Static hostname: proxy
Icon name: computer-vm
Chassis: vm
Machine ID: ff365e0b03104c58bb135ab9fd1adda8
Boot ID: 1ddb95abe48846b998071d172d70d8dc
Virtualization: kvm
Operating System: Ubuntu 22.04 LTS
Kernel: Linux 5.15.0-39-generic
Architecture: x86-64
Hardware Vendor: QEMU
Hardware Model: Standard PC _i440FX + PIIX, 1996_
qemu-guest-agent/jammy-updates,now 1:6.2+dfsg-2ubuntu6.1

INFO: starting new backup job: vzdump 106 --remove 0 --storage backup --notes-template 'Manual: {{guestname}} ({{vmid}})' --node pve --mode snapshot
INFO: Starting Backup of VM 106 (qemu)
INFO: Backup started at 2022-06-20 20:41:24
INFO: status = running
INFO: VM Name: proxy
INFO: include disk 'scsi0' 'data:vm-106-disk-0' 32G
INFO: backup mode: snapshot
INFO: ionice priority: 7
INFO: creating Proxmox Backup Server archive 'vm/106/2022-06-20T18:41:24Z'
INFO: issuing guest-agent 'fs-freeze' command
INFO: enabling encryption
INFO: issuing guest-agent 'fs-thaw' command
ERROR: VM 106 qmp command 'backup' failed - got timeout
INFO: aborting backup job
INFO: resuming VM again
ERROR: Backup of VM 106 failed - VM 106 qmp command 'backup' failed - got timeout
INFO: Failed at 2022-06-20 20:43:30
INFO: Backup job finished with errors
TASK ERROR: job errors

Jun 20 20:41:24 pve pvedaemon[1666636]: INFO: starting new backup job: vzdump 106 --remove 0 --storage backup --notes-template 'Manual: {{guestname}} ({{vmid}})' --node pve --mode snapshot
Jun 20 20:41:24 pve pvedaemon[1666636]: INFO: Starting Backup of VM 106 (qemu)
Jun 20 20:41:58 pve pvedaemon[1541405]: VM 106 qmp command failed - VM 106 qmp command 'query-proxmox-support' failed - got timeout
Jun 20 20:42:03 pve pvestatd[3243]: VM 106 qmp command failed - VM 106 qmp command 'query-proxmox-support' failed - unable to connect to VM 106 qmp socket - timeout after 301 retries
Jun 20 20:42:04 pve pvestatd[3243]: status update time (33.574 seconds)
Jun 20 20:42:37 pve pvestatd[3243]: VM 106 qmp command failed - VM 106 qmp command 'query-proxmox-support' failed - unable to connect to VM 106 qmp socket - timeout after 301 retries
Jun 20 20:42:37 pve pvestatd[3243]: status update time (33.595 seconds)
Jun 20 20:43:10 pve pvestatd[3243]: VM 106 qmp command failed - VM 106 qmp command 'query-proxmox-support' failed - unable to connect to VM 106 qmp socket - timeout after 301 retries
Jun 20 20:43:11 pve pvestatd[3243]: status update time (33.612 seconds)
Jun 20 20:43:29 pve pvedaemon[1512066]: VM 106 qmp command failed - VM 106 qmp command 'query-proxmox-support' failed - unable to connect to VM 106 qmp socket - timeout after 301 retries
 
Hi,

can you ping your PBS host?
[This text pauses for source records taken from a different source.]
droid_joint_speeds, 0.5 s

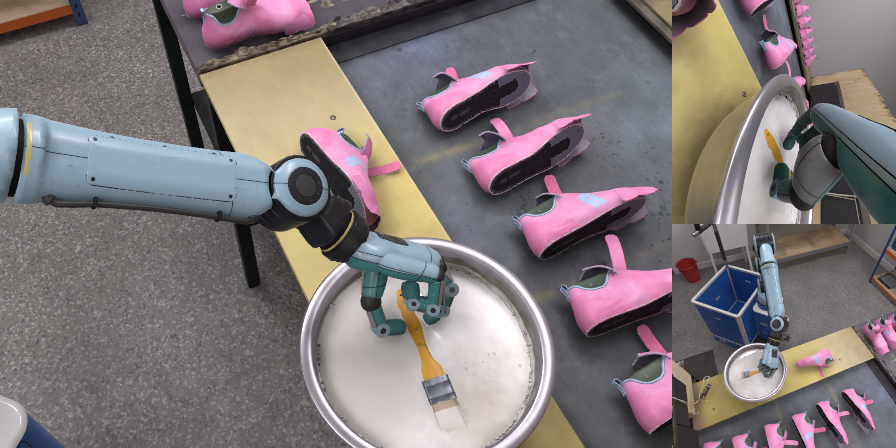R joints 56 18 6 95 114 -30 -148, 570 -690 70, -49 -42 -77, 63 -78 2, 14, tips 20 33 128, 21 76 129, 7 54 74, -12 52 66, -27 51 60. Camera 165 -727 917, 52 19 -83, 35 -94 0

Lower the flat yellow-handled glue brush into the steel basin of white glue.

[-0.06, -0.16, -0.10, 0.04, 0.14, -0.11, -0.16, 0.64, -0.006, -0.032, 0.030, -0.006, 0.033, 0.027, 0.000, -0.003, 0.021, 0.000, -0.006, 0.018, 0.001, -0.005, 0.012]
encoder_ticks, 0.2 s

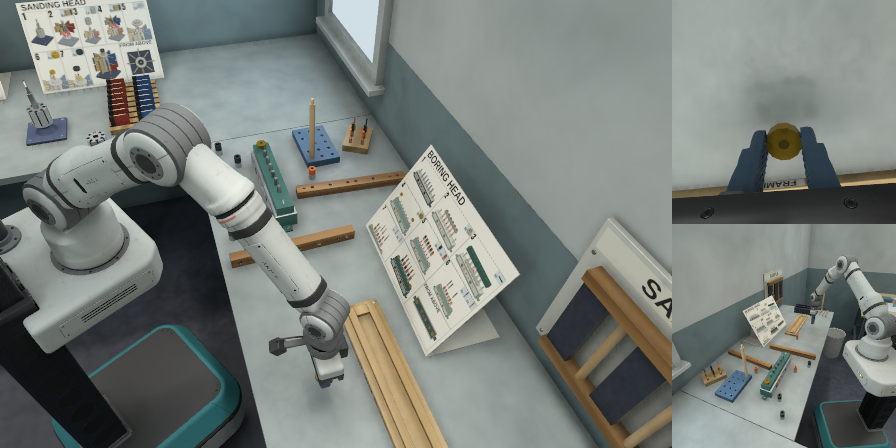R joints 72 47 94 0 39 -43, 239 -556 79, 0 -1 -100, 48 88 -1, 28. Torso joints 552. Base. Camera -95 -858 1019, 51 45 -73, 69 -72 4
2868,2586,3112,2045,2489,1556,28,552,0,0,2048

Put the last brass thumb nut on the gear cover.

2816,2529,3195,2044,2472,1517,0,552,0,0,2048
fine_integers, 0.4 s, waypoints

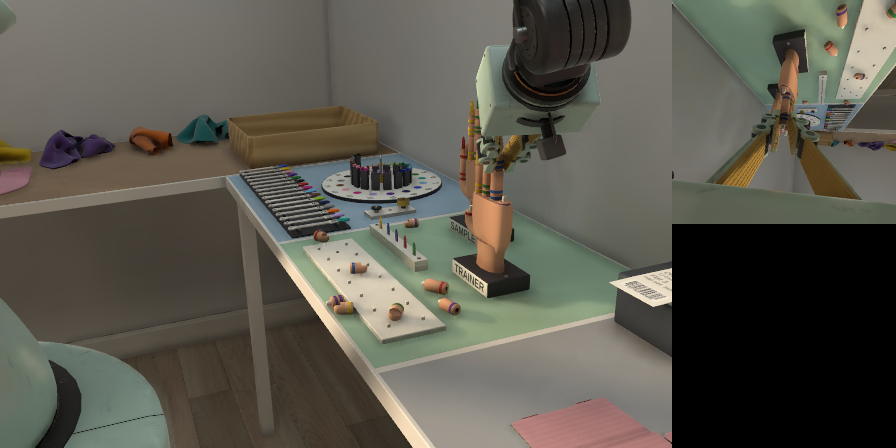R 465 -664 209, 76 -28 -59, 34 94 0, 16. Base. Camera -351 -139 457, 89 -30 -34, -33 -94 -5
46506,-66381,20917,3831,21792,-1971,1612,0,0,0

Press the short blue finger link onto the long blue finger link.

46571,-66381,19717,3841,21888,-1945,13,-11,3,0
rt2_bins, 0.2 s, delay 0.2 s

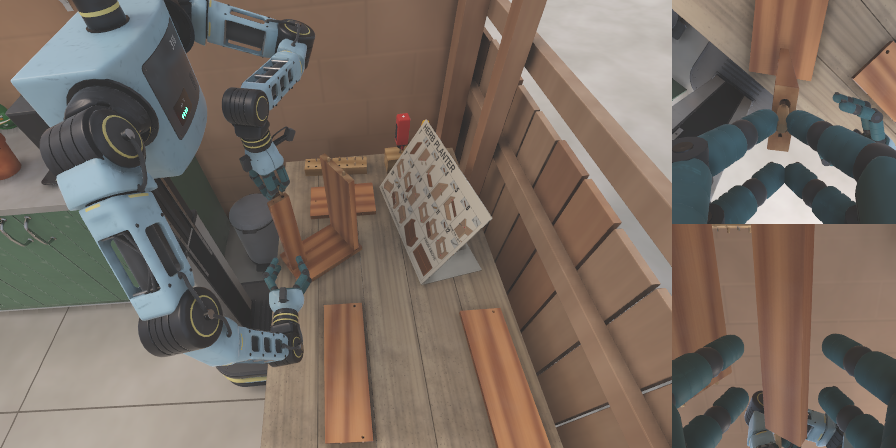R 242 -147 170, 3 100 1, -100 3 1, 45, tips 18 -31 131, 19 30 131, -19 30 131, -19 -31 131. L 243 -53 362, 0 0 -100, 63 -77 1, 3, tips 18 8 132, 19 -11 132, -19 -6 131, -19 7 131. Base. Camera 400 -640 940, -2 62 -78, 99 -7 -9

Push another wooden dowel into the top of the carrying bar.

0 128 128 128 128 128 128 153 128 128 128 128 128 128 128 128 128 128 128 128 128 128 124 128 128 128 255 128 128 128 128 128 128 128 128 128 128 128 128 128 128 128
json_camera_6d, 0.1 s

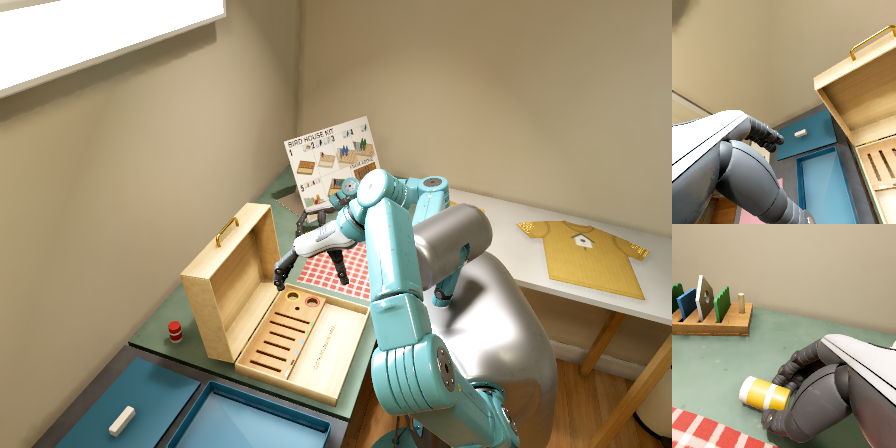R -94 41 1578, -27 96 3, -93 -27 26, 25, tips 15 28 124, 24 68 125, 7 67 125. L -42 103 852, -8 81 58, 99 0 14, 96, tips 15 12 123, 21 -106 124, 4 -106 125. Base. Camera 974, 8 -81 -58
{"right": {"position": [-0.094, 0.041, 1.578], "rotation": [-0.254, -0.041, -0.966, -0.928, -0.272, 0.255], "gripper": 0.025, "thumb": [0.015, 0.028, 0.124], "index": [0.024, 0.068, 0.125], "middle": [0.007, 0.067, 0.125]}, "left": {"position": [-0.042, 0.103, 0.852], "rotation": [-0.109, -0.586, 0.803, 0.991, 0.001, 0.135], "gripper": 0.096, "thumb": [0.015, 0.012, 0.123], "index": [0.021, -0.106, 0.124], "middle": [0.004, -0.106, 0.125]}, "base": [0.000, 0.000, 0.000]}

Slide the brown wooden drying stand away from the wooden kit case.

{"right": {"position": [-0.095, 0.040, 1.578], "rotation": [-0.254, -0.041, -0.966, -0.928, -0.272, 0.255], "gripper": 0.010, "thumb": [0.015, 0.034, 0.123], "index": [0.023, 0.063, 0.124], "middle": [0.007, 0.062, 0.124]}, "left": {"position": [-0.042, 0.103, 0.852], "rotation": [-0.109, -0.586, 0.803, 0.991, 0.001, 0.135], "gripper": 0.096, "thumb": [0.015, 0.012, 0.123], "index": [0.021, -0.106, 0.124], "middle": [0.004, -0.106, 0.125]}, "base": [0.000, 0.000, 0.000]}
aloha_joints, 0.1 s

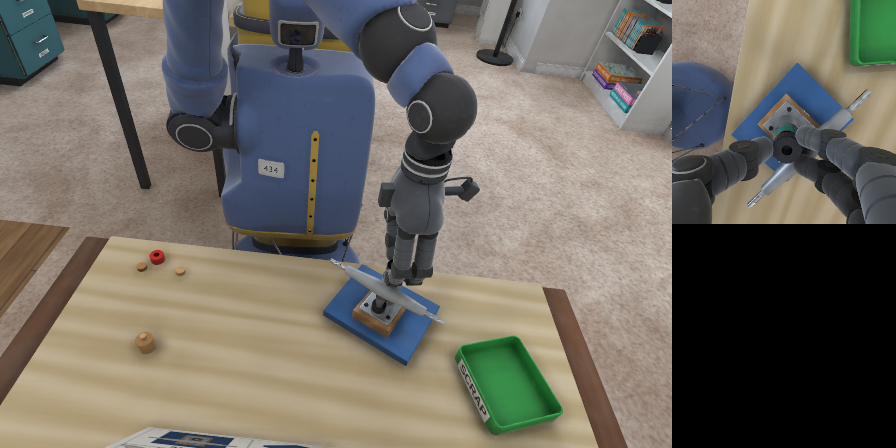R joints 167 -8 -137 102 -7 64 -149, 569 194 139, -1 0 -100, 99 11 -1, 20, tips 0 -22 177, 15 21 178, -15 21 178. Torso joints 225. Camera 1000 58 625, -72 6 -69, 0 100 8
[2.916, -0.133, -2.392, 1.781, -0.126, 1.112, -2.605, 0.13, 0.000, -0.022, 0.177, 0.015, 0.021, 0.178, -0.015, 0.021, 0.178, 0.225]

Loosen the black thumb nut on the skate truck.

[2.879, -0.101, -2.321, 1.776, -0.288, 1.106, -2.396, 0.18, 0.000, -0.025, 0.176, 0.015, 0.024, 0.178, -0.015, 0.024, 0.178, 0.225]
It looks like it can't establish a connection.
 
It looks to me like I have the exact same issue, although my Setup is a bit different:

My error messages look the same. For me this issue occured after an Update on June 21. Since I am using the enterprise repositories I get the updates later, but I am on the same kernel as @vb87.
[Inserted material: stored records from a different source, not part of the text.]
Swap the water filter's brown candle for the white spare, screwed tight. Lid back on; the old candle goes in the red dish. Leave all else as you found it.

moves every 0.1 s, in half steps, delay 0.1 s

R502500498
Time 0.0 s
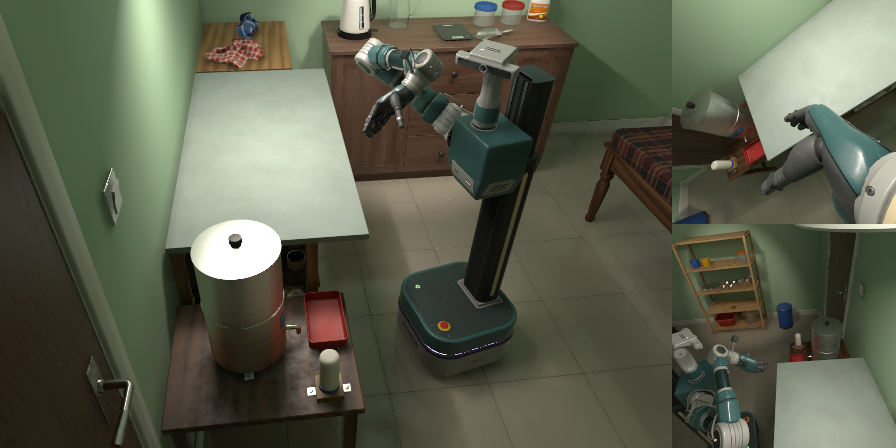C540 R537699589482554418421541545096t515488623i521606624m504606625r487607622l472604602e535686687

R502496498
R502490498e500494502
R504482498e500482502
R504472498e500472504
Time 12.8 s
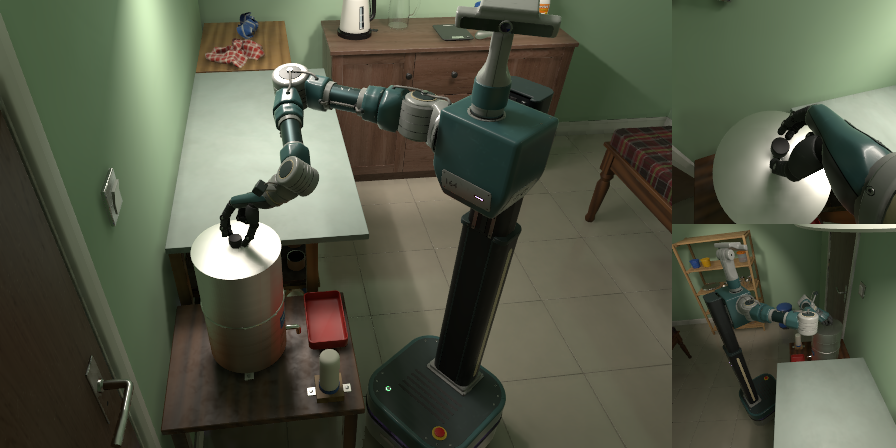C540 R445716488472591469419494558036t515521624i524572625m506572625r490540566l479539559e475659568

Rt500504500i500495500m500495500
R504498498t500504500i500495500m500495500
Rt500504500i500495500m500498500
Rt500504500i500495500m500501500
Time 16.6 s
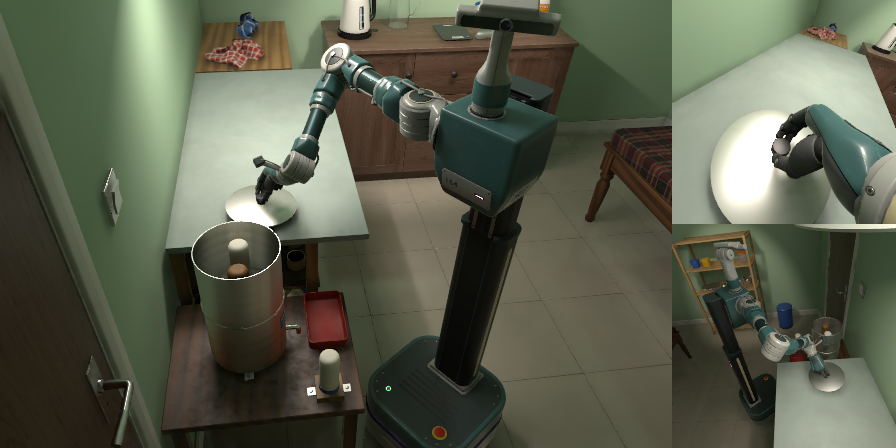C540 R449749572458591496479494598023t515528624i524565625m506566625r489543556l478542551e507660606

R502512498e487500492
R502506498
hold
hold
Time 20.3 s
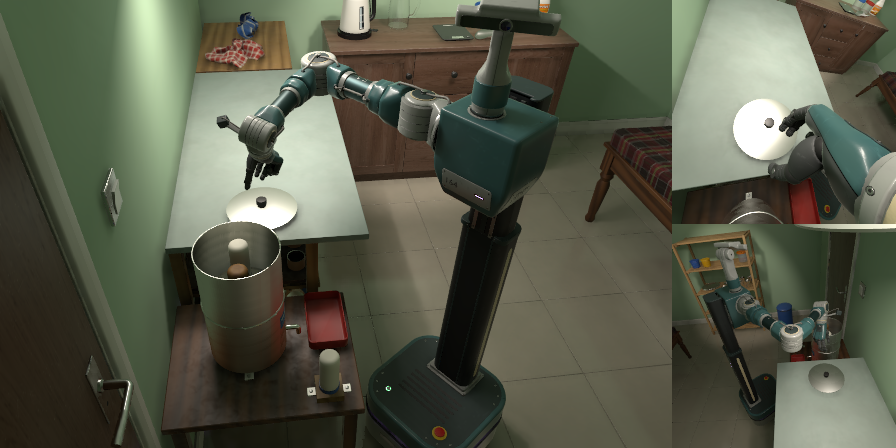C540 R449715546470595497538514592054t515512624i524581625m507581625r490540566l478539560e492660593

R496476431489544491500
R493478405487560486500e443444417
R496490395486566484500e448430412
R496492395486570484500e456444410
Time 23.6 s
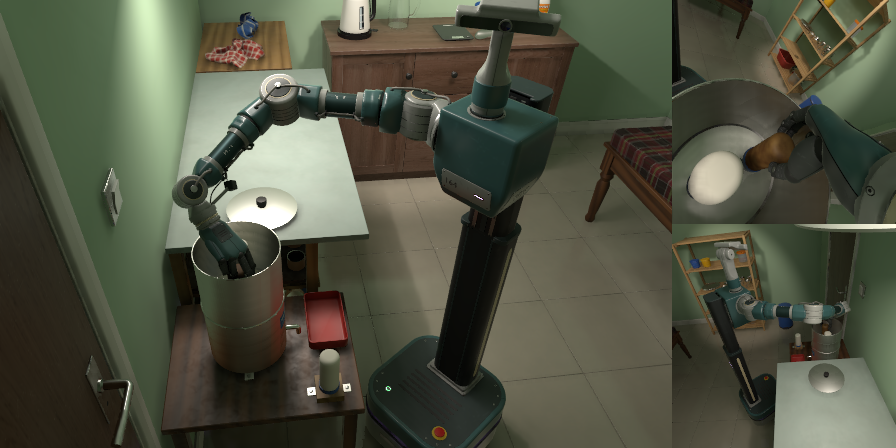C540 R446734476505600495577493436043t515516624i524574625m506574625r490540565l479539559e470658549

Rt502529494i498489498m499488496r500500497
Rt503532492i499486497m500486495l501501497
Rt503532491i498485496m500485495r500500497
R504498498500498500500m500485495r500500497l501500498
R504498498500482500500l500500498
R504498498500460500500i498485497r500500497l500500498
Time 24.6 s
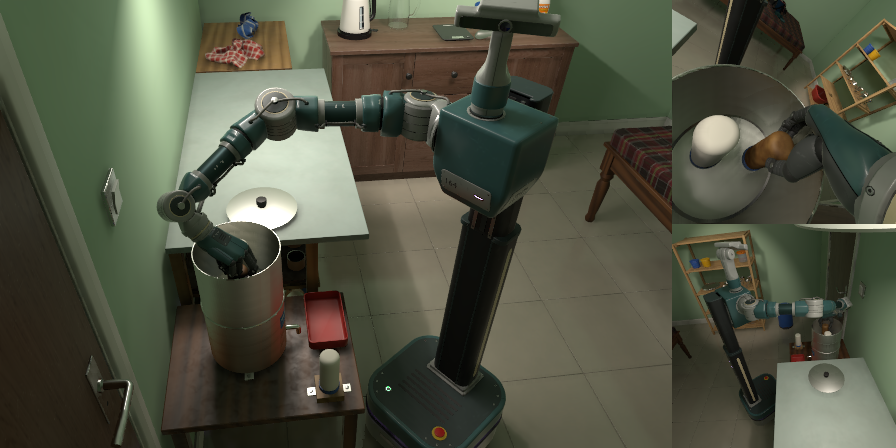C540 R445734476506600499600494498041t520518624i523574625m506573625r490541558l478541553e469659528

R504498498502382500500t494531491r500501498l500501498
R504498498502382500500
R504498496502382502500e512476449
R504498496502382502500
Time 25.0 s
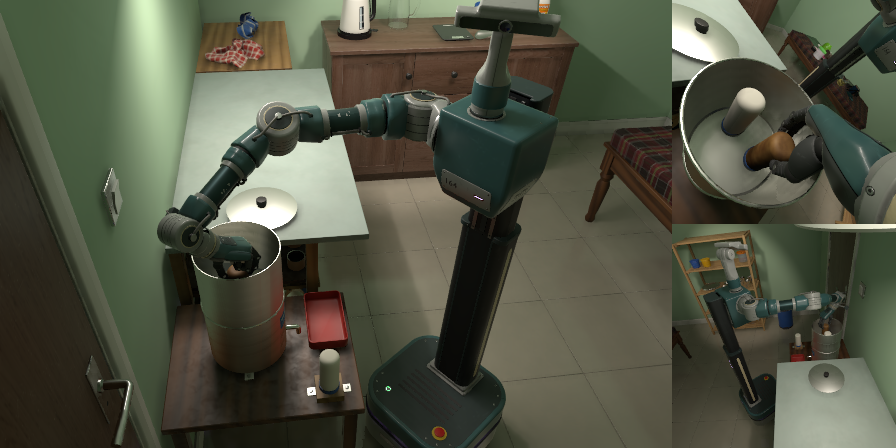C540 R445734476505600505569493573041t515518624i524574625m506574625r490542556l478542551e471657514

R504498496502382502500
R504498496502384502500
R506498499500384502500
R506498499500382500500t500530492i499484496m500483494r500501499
The differences: I am not using PBS, because the builtin Backups are good enough for me. I have a Windows VM on the same host that has no backup problems. The Linux VM is stuck after the Backup and can only be restarted/shut-down with "Stop" which ultimately kills the service.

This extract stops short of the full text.